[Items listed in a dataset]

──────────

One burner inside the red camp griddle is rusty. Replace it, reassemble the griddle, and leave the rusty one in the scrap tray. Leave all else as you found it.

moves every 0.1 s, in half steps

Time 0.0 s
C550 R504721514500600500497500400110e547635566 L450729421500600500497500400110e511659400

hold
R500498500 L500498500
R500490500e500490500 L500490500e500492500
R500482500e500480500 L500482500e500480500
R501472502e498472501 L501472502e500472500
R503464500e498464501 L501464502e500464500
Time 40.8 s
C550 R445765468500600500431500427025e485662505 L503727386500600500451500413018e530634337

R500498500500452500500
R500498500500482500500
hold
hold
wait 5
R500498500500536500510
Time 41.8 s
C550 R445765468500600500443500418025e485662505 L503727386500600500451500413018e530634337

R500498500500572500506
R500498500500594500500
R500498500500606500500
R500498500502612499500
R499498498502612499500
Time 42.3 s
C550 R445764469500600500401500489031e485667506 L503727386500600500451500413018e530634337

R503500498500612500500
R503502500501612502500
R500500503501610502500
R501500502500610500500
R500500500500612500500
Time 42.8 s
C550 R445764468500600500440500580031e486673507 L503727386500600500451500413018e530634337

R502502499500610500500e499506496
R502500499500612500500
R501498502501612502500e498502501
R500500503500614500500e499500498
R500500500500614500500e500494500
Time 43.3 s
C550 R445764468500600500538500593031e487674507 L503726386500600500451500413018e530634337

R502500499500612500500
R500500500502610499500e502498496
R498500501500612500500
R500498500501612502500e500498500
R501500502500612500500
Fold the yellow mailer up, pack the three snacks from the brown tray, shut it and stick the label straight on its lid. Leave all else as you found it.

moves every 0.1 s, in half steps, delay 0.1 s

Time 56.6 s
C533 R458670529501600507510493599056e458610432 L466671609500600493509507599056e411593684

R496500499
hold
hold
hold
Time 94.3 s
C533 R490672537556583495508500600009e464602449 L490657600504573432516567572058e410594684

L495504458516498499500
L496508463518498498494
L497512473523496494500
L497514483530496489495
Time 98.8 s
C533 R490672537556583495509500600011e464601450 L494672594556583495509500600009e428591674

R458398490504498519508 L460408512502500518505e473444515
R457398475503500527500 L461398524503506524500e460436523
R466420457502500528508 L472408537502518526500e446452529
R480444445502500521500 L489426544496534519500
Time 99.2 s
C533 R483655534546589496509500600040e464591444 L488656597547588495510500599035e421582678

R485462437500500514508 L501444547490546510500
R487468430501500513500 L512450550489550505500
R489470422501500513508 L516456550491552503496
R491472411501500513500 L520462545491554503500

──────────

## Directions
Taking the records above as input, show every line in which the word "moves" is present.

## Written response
moves every 0.1 s, in half steps
moves every 0.1 s, in half steps, delay 0.1 s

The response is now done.